85% of IT directors in the UK say CRM (customer relationship management) applications deliver the lowest level of business value. This is the, to many unsurprising, result of a survey conducted by research firm Vanson Bourne for ERP vendor JD Edwards. It was based on a sample of 100 UK IT directors and CIOs (chief information officers). Brian Tinham reports
85% of IT directors in the UK say CRM (customer relationship management) applications deliver the lowest level of business value. This is the, to many unsurprising, result of a survey conducted by research firm Vanson Bourne for ERP vendor JD Edwards. It was based on a sample of 100 UK IT directors and CIOs (chief information officers).
Evidently the survey sought to identify the applications seen by non-IT company management to be delivering best value. Almost one third (32%) said that e-business initiatives (undefined) had delivered higher levels of business value when compared with other core business applications. Stand-alone CRM, however, was roasted as delivering lowest value. Most (76%) said that CRM had delivered less value than e-business, supply chain and ERP systems.

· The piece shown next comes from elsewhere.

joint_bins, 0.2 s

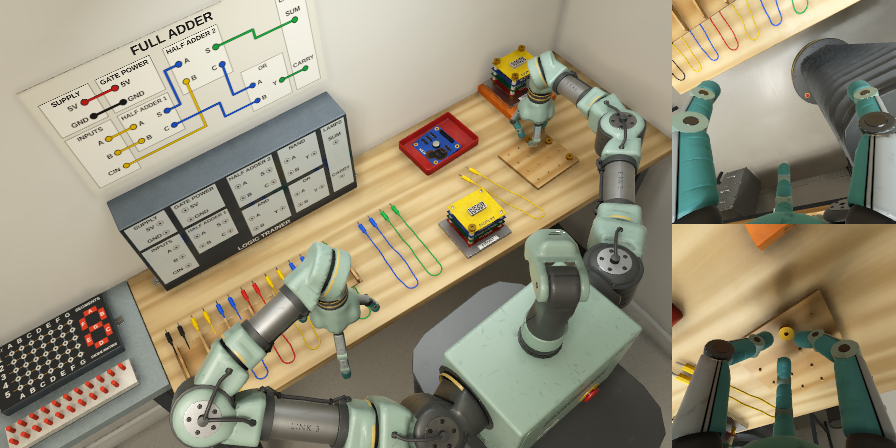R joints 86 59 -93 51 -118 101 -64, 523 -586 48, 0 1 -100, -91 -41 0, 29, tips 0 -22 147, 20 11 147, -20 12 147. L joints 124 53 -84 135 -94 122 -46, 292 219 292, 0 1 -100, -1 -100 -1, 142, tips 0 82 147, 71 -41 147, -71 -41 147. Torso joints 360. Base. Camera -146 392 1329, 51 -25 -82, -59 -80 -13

In fact, it found that manufacturing specifically has failed to achieve virtually any benefit from CRM. Just 4% of IT directors listed it as the application “delivering the highest level of business value to the company”. ERP was given the thumbs up as delivering greatest return on investment, despite criticism in recent years, with 48% listing it as their most valuable application, mostly in terms of operational efficiencies.
There will be several reasons for this, not least of which is that CRM has been so vastly hyped by a vendor community apparently desperate to have something different to sell. But to this, observers and those that have done it would add the problems of user, as well as management, acceptance, and integration with the incumbent ERP system.
Cynics would also comment that CRM, for most in manufacturing, needs to be nothing more than an extension of the sales order processing module of ERP. Proponents of CRM say it provides businesses with better visibility; detractors note that ERP, executed properly, has always been about that.
Certainly, asserting that CRM conveys the ability to perform functions like web-based product configuration, supplier relationship management, even supply chain management and aspects of supply chain execution, is little short of insulting our intelligence. Those suites exist and have done for some time – and the web largely makes them cheaper and more worth implementing.
Joel Reed, product marketing manager for JDE’s formerly Youcentric CRM offering, notes that in his experience manufacturers express key problems as lack of visibility of demand on the one hand, and sales forces still taking orders and promising delivery for products that are neither on the production schedule, nor in stock. And that results in the familiar expediting nightmare. Does that say CRM required?
He argues that ERP systems to date haven’t delivered that kind of visibility and hence the problem. But Colin Hudson, CRM specialist for the firm, notes that market forces direct vendors to separate CRM as a special, separate application – the market forces promulgated by the vendors themselves.
That’s not to say we don’t need to support what’s tritely called the customer-facing aspects of our businesses with robust and helpful IT. And there’s no doubt that this needs to be sales force focused and therefore process-orientated and free format, as opposed to purely transactional. But for most, suites like product configurators added to their existing ERP systems, and data driving customer/sales modules, even dare we say, a spreadsheet or two, are quite enough.
Nevertheless, JDE says that no fewer than 60 of its CRM systems have been sold world-wide since the acquisition and integration programme last year, with two in the UK.
And the firm quotes a couple of satisfied users. Indianapolis-based Inland Paperboard and Packaging, for example, is using a module of CRM module called Advanced Order Configurator (AOC), which lets sales staff configure product orders for customers ensuring right product, right time, and the implication is that it’s helping in ‘mass customisation’.
Inland is also implementing a self-service web site, a place where its customers can buy products and check order history and delivery status.
Sounds good, but don’t call that CRM.